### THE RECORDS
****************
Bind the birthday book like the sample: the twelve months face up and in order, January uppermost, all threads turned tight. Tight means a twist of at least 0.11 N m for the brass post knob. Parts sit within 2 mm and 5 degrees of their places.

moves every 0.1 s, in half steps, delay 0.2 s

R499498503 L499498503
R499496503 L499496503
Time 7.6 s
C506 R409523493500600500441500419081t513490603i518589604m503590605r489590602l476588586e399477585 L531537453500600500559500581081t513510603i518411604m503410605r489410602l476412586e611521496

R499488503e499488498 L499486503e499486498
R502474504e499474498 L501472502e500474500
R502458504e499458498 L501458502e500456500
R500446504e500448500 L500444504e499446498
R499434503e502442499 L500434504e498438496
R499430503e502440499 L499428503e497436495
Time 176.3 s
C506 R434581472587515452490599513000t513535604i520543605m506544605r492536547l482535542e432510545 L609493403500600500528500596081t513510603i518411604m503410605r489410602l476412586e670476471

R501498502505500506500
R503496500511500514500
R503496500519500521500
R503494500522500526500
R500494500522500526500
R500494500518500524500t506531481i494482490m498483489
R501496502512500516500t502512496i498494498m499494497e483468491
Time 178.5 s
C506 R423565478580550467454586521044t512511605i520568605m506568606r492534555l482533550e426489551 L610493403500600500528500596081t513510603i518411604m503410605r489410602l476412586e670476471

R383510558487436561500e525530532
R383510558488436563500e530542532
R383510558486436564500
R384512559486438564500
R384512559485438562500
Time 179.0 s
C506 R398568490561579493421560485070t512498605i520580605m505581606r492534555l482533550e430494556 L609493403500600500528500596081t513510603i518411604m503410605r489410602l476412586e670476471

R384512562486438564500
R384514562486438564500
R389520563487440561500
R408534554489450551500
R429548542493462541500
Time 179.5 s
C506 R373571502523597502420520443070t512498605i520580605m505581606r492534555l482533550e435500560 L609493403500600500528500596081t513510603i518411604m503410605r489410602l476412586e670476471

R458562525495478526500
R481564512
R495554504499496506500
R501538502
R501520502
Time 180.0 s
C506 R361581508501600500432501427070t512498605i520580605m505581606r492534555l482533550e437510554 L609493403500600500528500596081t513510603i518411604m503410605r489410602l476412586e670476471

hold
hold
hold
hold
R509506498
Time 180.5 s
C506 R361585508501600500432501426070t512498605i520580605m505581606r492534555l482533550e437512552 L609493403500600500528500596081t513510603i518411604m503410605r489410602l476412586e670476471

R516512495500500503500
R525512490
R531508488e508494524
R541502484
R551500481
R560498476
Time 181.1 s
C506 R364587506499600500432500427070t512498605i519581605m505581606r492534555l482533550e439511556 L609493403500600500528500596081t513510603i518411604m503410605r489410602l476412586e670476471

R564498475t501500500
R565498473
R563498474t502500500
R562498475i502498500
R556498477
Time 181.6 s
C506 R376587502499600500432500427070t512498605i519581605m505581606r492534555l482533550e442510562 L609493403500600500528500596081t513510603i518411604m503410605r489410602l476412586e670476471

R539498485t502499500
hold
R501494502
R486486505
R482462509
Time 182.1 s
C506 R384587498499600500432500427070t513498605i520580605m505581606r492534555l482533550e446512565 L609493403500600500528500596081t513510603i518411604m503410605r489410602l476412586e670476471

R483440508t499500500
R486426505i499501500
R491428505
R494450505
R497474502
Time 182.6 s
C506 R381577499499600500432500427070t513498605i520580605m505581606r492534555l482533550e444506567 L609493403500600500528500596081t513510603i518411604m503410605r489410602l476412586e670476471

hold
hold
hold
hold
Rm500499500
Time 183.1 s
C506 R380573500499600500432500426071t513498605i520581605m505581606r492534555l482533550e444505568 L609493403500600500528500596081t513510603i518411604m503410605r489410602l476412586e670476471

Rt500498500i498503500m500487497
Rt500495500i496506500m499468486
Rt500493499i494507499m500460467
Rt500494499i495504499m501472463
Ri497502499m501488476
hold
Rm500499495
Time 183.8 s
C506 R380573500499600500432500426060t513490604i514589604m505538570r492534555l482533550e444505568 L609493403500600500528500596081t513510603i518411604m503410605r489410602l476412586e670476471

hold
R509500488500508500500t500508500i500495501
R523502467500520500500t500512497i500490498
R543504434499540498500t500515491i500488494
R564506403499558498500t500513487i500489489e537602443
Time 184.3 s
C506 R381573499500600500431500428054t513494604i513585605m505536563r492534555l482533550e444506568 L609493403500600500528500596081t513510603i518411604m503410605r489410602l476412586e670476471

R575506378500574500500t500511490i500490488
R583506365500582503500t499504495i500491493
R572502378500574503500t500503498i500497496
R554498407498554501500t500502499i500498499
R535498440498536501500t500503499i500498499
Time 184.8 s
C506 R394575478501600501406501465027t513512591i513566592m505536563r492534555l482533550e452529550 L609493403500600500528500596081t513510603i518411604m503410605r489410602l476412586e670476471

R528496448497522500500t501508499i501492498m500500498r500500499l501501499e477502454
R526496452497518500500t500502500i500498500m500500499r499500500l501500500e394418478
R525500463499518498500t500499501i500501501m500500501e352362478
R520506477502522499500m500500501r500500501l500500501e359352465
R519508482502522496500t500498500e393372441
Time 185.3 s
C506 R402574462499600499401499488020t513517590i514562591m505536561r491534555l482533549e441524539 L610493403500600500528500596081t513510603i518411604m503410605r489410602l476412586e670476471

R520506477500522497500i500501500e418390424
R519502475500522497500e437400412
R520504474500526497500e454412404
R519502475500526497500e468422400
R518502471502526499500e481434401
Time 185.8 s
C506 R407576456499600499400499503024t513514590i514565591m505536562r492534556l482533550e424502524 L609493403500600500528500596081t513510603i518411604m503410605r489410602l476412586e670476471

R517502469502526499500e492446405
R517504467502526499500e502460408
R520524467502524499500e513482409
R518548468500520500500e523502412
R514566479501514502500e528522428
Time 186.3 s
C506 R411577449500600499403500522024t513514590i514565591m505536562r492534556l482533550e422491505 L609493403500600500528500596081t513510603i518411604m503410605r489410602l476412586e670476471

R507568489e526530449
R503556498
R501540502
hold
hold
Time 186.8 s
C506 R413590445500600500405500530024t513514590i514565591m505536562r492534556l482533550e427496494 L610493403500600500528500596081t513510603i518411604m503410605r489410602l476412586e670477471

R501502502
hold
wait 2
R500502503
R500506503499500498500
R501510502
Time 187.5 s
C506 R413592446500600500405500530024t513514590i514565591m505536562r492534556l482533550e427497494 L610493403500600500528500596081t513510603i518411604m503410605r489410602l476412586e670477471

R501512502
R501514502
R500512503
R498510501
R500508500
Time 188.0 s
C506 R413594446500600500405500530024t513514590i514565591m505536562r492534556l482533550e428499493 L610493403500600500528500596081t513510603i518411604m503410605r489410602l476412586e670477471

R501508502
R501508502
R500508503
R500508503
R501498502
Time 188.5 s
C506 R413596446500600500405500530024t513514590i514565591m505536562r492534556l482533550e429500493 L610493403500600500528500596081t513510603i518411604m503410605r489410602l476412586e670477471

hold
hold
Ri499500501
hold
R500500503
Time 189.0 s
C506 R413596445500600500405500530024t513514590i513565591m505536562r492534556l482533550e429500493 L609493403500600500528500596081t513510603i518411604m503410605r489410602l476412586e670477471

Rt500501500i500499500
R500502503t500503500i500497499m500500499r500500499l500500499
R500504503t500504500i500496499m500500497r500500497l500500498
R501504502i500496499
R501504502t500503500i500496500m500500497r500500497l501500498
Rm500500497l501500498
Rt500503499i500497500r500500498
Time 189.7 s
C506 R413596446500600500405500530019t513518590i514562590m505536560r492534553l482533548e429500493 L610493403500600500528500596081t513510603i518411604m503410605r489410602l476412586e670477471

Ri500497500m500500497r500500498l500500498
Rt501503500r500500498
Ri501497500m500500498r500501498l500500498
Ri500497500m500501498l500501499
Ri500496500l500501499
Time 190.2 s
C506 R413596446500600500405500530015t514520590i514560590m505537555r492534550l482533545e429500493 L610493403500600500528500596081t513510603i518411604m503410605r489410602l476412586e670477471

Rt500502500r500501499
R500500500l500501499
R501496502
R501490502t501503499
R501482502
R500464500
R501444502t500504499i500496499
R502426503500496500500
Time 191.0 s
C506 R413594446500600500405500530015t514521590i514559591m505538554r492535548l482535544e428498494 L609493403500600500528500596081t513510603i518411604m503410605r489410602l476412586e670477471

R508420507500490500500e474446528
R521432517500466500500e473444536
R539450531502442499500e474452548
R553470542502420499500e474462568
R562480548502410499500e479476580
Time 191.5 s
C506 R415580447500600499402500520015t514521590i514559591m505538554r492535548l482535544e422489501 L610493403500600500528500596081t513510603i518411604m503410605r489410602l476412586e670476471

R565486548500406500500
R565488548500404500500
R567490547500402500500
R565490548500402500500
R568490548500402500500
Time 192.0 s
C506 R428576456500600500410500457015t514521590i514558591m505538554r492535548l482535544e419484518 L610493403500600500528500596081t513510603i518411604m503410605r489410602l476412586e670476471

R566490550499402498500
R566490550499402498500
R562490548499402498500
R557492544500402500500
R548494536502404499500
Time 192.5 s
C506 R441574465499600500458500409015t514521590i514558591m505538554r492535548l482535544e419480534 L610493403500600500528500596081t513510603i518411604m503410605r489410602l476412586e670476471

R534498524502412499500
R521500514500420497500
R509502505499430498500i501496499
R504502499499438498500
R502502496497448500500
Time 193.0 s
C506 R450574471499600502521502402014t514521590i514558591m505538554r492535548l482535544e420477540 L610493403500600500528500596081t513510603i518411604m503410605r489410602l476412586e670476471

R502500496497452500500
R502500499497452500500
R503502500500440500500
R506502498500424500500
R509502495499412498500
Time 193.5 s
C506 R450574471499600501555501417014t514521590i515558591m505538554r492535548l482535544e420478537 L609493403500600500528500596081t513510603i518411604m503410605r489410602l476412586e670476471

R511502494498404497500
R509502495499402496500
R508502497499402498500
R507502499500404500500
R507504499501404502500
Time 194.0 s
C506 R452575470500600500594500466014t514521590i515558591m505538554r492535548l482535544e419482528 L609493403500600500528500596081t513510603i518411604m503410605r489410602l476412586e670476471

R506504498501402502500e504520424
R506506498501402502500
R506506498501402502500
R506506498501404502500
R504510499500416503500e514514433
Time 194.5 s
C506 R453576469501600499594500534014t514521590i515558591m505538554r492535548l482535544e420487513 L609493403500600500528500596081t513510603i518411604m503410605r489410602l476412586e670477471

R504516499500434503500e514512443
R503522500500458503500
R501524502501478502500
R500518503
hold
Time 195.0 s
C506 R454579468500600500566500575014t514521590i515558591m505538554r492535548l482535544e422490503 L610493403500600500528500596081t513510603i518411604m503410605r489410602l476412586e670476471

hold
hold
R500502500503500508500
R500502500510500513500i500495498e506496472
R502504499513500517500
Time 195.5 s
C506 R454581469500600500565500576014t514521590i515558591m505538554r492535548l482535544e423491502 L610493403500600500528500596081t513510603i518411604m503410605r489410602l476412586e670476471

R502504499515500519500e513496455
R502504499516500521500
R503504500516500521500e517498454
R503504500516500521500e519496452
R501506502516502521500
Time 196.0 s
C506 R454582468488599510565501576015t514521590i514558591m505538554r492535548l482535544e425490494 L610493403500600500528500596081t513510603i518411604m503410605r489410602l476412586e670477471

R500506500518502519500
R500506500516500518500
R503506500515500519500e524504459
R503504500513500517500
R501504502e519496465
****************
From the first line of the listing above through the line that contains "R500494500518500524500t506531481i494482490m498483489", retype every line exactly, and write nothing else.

Bind the birthday book like the sample: the twelve months face up and in order, January uppermost, all threads turned tight. Tight means a twist of at least 0.11 N m for the brass post knob. Parts sit within 2 mm and 5 degrees of their places.

moves every 0.1 s, in half steps, delay 0.2 s

R499498503 L499498503
R499496503 L499496503
Time 7.6 s
C506 R409523493500600500441500419081t513490603i518589604m503590605r489590602l476588586e399477585 L531537453500600500559500581081t513510603i518411604m503410605r489410602l476412586e611521496

R499488503e499488498 L499486503e499486498
R502474504e499474498 L501472502e500474500
R502458504e499458498 L501458502e500456500
R500446504e500448500 L500444504e499446498
R499434503e502442499 L500434504e498438496
R499430503e502440499 L499428503e497436495
Time 176.3 s
C506 R434581472587515452490599513000t513535604i520543605m506544605r492536547l482535542e432510545 L609493403500600500528500596081t513510603i518411604m503410605r489410602l476412586e670476471

R501498502505500506500
R503496500511500514500
R503496500519500521500
R503494500522500526500
R500494500522500526500
R500494500518500524500t506531481i494482490m498483489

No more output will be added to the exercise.